Newcastle, Australia - DSI Underground Australia and Fero Group Pty Ltd (Fero) have signed an agreement under which DSI Underground Australia will acquire 100 per cent of privately owned Fero.
Employing 300 people, DSI Underground Australia is an Australian manufacturing success story. It supplies high quality Australian-made strata reinforcement and ground support products essential to safety and efficiency in the underground mining, infrastructure and construction sectors.
“The acquisition of Fero will add galvanizing and mesh manufacturing processes into DSI Underground Australia’s manufacturing capability, allowing us to better serve customers, continue to invest in R&D, and increase exports to African and Asian mining services markets,” CEO of DSI Underground Australia, Mr Derek Hird, said.
The owners of Fero, the Franco family of Perth, have agreed to invest part of the sale proceeds into DSI Underground Australia’s parent company, DSI Underground Holdings S.a.r.l. and will become a shareholder in DSI Underground’s global mining business.
Michael Reich, Group CEO of DSI Underground, said the aim was to provide customers with a broader range of products, allow for continued R&D investment, and adapt to the digitalization of products and services.
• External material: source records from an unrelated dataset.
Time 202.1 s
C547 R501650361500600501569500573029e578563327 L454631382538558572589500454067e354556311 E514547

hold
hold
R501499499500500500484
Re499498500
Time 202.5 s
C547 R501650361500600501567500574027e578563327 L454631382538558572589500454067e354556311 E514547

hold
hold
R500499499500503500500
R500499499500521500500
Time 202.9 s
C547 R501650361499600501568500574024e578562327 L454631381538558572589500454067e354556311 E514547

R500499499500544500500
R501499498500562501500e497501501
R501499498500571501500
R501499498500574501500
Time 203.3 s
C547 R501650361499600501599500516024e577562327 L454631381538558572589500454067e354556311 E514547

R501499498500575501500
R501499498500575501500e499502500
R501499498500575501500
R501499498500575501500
“I am very pleased that the owners of Fero, the Franco family, will become shareholders in DSI Underground and that Fero’s Managing Director, Michael Franco, will continue to support DSI Underground at an operational level and as an advisor to the global DSI Underground Board. I look forward to welcoming Michael and the entire Fero team to DSI Underground.”
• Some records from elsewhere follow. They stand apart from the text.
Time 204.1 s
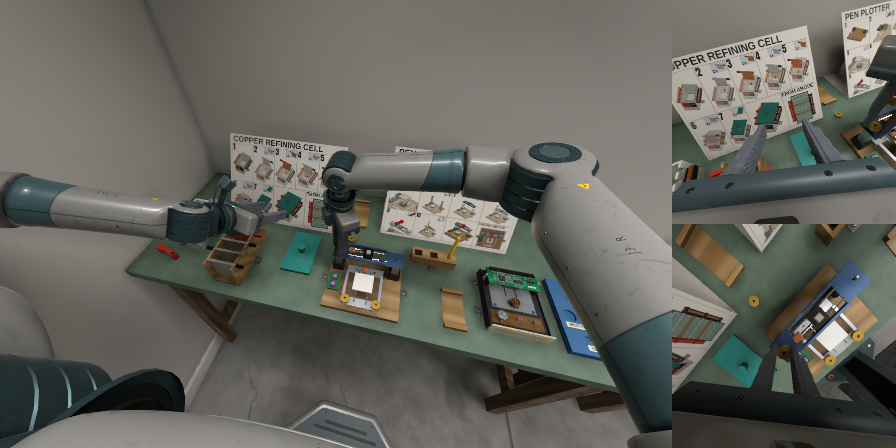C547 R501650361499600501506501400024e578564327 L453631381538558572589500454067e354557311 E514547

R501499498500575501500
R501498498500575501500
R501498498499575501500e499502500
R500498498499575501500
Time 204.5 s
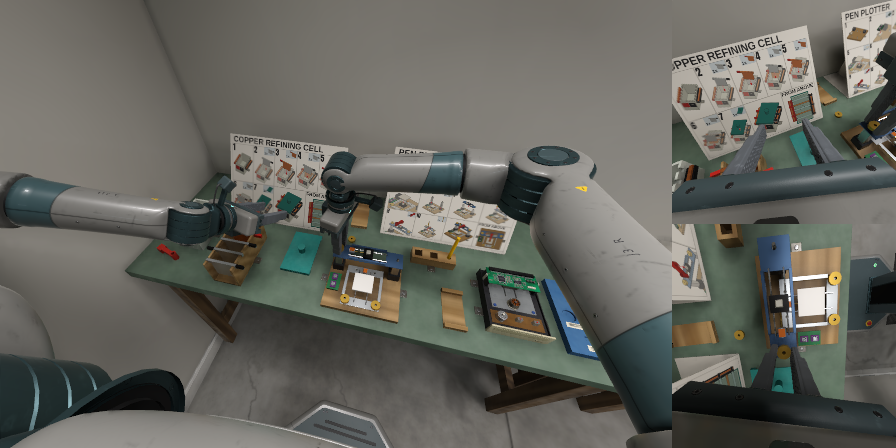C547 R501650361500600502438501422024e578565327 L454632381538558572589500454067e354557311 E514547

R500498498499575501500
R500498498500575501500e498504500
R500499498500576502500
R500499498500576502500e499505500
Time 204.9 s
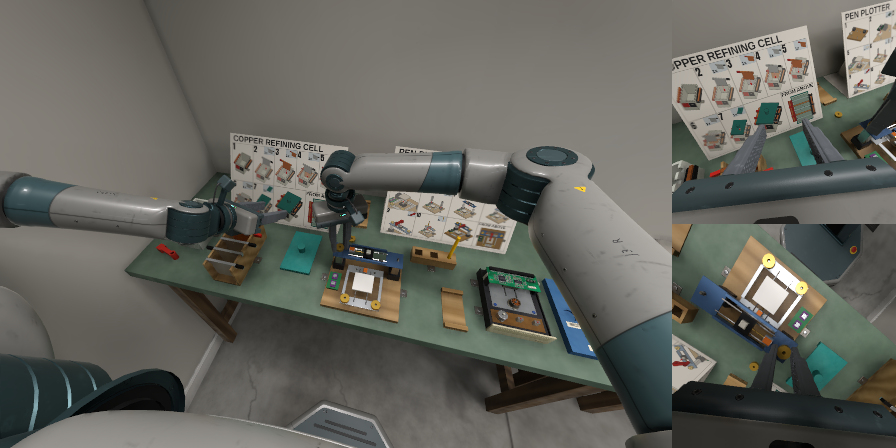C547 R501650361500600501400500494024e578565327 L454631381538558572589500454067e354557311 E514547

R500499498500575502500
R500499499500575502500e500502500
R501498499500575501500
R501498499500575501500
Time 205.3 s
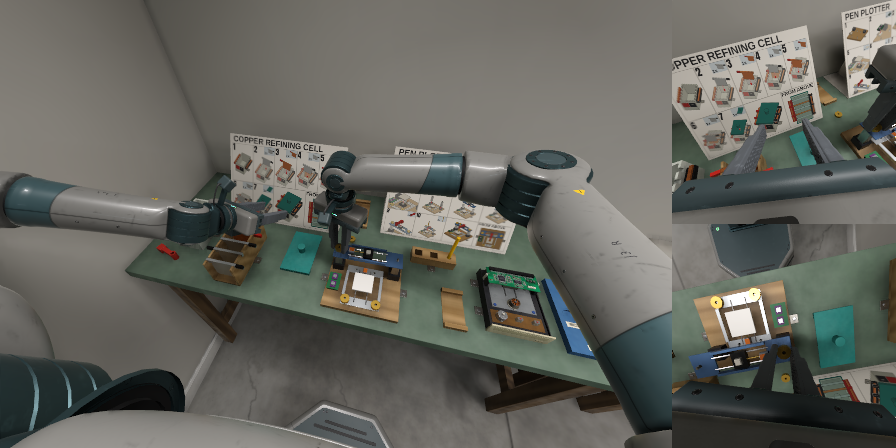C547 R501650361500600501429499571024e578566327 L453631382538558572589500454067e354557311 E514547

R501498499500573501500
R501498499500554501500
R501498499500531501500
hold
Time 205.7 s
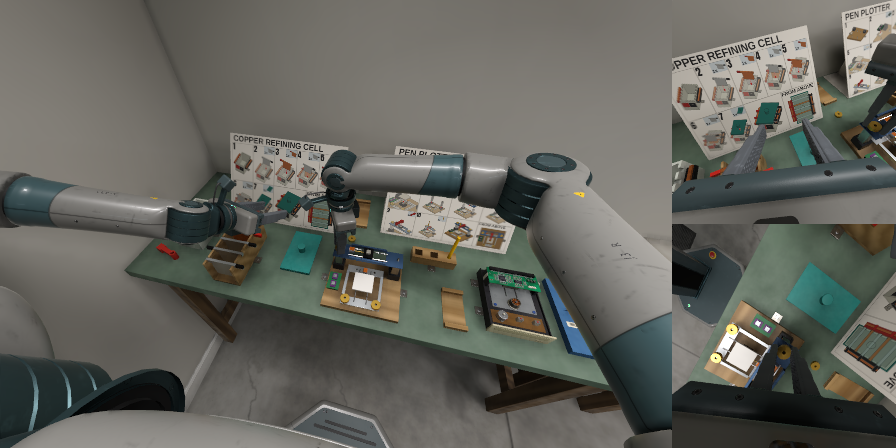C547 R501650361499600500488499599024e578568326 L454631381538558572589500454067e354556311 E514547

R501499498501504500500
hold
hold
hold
Fero’s Managing Director, Michael Franco, said the Franco family was extremely proud of the entire Fero team and the leading business it had built together.
“We now look forward to working closely with the DSI Underground team to support the continued growth of the combined businesses. Personally, I look forward to becoming part of the DSI Underground global team,” Mr Franco said.
Terms of the acquisition have not been disclosed and the transaction is conditional on regulatory approval.